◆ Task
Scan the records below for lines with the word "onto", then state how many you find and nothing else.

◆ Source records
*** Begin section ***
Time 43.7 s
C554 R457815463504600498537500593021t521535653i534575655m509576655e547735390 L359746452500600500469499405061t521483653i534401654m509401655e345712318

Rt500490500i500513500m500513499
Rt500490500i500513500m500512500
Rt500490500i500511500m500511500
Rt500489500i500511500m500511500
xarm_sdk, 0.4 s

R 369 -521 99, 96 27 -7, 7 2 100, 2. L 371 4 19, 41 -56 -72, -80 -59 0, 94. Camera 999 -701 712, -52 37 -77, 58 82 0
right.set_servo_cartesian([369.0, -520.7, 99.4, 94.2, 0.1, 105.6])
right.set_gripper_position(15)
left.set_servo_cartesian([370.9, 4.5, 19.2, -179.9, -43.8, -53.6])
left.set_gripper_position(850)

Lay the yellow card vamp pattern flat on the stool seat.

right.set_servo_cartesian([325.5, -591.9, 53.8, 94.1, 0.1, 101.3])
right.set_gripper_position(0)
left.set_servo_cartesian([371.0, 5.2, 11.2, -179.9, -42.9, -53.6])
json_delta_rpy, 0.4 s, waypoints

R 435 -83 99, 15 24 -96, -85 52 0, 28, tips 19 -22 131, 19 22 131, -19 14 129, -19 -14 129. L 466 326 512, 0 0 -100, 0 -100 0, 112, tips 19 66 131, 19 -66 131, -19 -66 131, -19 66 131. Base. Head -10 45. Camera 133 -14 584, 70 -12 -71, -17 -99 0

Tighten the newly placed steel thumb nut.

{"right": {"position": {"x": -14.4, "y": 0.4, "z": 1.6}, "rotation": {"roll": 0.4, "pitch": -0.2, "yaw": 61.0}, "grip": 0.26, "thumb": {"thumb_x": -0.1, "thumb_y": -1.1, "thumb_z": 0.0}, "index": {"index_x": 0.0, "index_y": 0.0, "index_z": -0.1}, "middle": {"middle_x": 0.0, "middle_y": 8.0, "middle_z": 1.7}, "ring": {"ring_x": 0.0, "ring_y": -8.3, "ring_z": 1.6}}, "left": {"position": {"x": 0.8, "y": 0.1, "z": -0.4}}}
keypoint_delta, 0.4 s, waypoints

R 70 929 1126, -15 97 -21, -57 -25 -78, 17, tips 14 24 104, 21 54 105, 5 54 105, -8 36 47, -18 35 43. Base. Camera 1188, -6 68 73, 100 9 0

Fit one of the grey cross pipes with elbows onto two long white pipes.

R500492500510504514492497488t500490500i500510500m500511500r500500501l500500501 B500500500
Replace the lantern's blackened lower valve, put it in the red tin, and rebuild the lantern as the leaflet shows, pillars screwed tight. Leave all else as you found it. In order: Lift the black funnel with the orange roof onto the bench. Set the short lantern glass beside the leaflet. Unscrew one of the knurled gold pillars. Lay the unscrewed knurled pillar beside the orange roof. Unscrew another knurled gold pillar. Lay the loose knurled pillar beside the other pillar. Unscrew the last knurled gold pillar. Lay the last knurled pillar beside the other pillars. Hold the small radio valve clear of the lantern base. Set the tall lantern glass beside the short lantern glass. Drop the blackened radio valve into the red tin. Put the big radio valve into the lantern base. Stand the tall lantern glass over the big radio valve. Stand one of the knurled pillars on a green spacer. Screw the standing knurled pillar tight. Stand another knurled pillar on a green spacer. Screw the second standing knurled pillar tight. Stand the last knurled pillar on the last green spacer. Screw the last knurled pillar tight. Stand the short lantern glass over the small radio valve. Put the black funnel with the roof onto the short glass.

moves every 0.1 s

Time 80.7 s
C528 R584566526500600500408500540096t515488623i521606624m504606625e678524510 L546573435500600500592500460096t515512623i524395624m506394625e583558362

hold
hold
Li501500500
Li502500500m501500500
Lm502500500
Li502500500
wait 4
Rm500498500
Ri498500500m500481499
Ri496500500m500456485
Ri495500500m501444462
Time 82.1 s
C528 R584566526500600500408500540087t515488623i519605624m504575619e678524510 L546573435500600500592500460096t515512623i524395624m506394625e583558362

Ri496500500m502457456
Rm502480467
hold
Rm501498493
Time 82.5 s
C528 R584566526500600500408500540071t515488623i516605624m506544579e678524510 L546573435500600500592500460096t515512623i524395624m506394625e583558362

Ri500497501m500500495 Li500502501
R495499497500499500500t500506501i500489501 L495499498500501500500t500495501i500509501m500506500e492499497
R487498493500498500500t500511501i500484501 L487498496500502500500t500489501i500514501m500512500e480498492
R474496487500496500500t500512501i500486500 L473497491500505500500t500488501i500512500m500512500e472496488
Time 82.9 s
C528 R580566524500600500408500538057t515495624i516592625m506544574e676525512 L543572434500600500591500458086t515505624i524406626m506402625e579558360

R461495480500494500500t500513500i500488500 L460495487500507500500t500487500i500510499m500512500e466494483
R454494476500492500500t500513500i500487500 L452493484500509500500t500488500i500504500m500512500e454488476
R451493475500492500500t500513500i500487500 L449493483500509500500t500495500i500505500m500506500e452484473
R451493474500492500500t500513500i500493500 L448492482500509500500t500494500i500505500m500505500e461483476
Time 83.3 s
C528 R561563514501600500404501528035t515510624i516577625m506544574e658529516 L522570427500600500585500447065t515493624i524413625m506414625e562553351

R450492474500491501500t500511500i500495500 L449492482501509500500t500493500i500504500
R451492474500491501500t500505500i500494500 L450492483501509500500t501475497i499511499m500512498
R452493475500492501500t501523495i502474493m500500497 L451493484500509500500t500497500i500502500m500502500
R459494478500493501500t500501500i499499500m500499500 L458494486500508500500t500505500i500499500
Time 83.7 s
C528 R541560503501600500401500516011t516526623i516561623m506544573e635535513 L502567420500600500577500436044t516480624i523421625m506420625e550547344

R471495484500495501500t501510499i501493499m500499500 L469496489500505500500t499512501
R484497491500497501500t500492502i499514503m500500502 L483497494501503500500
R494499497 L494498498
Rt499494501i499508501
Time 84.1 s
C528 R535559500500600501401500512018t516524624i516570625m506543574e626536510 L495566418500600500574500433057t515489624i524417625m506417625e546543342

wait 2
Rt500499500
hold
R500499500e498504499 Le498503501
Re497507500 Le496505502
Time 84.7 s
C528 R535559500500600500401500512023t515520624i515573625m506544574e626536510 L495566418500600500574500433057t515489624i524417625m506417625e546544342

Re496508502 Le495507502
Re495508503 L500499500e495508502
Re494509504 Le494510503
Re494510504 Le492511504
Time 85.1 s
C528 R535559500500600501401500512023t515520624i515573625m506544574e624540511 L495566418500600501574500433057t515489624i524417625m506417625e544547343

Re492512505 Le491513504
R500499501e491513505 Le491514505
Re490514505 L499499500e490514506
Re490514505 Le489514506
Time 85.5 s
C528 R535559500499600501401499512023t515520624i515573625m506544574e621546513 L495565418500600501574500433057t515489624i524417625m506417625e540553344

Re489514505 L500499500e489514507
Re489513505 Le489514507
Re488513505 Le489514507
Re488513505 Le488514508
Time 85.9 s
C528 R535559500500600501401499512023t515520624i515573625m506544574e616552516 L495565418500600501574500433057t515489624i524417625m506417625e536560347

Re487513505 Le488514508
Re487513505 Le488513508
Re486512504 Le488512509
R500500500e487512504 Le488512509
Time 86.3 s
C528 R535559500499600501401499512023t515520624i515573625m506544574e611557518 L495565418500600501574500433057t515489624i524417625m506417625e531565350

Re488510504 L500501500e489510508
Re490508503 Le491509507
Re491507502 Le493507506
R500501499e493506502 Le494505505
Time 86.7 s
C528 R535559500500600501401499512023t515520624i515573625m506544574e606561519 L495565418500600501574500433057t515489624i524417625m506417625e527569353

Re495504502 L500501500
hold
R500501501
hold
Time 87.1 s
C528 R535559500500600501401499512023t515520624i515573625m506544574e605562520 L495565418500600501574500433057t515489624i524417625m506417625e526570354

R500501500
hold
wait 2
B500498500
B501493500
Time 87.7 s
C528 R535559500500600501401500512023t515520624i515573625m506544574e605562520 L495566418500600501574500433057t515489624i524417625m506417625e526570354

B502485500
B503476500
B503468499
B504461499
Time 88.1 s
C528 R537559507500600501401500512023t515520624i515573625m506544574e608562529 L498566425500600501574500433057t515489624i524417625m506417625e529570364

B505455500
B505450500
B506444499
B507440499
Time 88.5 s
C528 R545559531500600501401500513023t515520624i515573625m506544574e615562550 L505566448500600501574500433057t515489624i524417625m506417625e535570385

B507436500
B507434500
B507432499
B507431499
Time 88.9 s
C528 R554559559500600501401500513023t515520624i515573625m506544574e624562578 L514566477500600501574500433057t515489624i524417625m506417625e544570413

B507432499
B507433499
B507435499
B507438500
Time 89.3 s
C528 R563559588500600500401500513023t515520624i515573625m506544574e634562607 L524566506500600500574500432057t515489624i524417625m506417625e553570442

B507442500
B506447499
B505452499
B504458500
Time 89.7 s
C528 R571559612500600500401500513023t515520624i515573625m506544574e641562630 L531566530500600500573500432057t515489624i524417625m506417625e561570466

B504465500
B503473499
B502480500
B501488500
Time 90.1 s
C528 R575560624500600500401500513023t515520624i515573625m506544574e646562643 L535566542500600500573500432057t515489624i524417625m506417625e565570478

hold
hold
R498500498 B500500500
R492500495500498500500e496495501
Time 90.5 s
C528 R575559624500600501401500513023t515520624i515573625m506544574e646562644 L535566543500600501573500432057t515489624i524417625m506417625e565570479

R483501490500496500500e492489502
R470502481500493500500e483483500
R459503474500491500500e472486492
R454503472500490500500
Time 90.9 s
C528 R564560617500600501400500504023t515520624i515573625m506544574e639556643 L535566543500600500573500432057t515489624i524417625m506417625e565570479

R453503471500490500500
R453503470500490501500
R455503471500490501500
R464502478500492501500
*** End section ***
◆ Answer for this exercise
2